Je relus ces mots assis dans mon camion, le lac pour seul horizon. La colère me serrait la gorge, mais je n’allais pas céder. J’appelai Karine.
— On tient de quoi les faire plonger, lui dis-je.
— Plus que ça, Lucas. Je vais élargir la procédure à l’ensemble du conseil pour harcèlement coordonné et association de malfaiteurs.
Le Domaine des Saules tenta de dégonfler l’affaire. Leur avocat m’envoya une proposition de transaction à l’amiable : vingt-cinq mille euros contre l’abandon des poursuites et une clause de confidentialité. Je refusai sans même consulter Karine. Ce n’était pas une question d’argent. C’était une question de principe. S’ils pouvaient détruire mon chantier, ils pouvaient détruire n’importe quel projet qui ne leur plaisait pas.
L’audience préliminaire se tint au tribunal de grande instance de Lyon. Le président de chambre examina les pièces avec un visage qui se fermait à mesure que les extraits de mails défilaient sur l’écran. Il finit par fixer le conseil du Domaine des Saules.
— Vous comprenez que vous n’avez aucune autorité juridique sur le terrain de monsieur Moreau ? Le bornage est incontestable. Ce que vous avez mis en place relève d’une stratégie de nuisance. Je renvoie cette affaire devant le parquet pour les qualifications pénales. Vous pouvez vous attendre à des suites sévères.
Chantal Morel ne parut pas à l’audience. On la disait malade. Mais dans les couloirs, on murmurait qu’elle préparait sa défense. Trois membres du conseil démissionnèrent dans la semaine, officiellement pour raisons personnelles. En réalité, ils voulaient sauver leur peau.

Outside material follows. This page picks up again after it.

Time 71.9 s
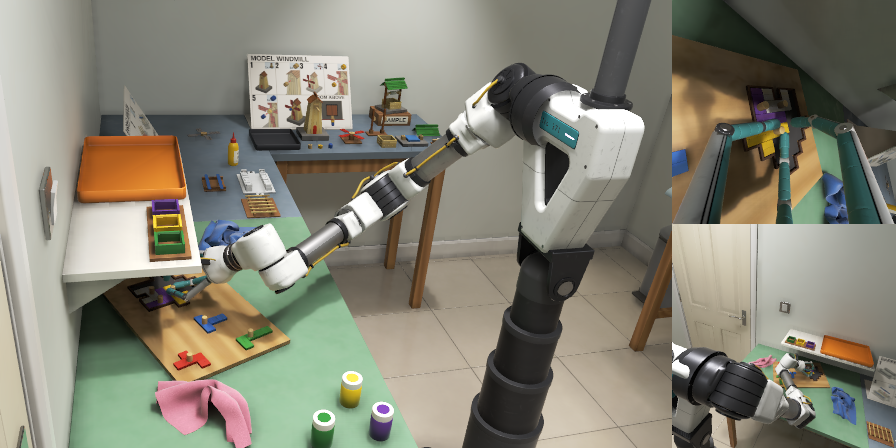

Pendant ce temps, je continuais à bâtir. La cabane prenait forme, ses poutres de douglas découpant le ciel comme une charpente de cathédrale. Sophie vint avec une bouteille de Chartreuse le jour où je posai le faîtage. On trinqua sur le toit, face au lac immobile, tandis que l’hiver commençait à mordre les sommets alentour.
— Aux emmerdeurs, lança-t-elle en cognant son verre contre le mien.
— Aux emmerdeurs, répondis-je. Et à ceux qui apprennent qu’on ne touche pas à la maison d’un homme sans en payer le prix.
La neige arriva tôt cette année-là. La cabane était hors d’eau, le poêle à bois ronflait, et j’avais gardé mes caméras actives. Je savais que l’affaire n’était pas finie. Chantal Morel, même acculée, ne renoncerait pas sans un dernier coup de dés. Et ce coup, il viendrait par un chemin que je n’attendais pas.
PARTIE 3
Le coup que je n’attendais pas arriva par un matin de gel, glissé dans une enveloppe banale aux armes de la mairie. Pas un recommandé, pas un exploit d’huissier. Juste une lettre comme on en reçoit pour les impôts locaux. Je l’ouvris debout dans la cuisine, le poêle à bois ronronnant derrière moi. L’objet était laconique : « Suspension immédiate des travaux pour risque environnemental – Procédure d’inventaire floristique en cours. » Mon permis de construire était gelé jusqu’à nouvel ordre.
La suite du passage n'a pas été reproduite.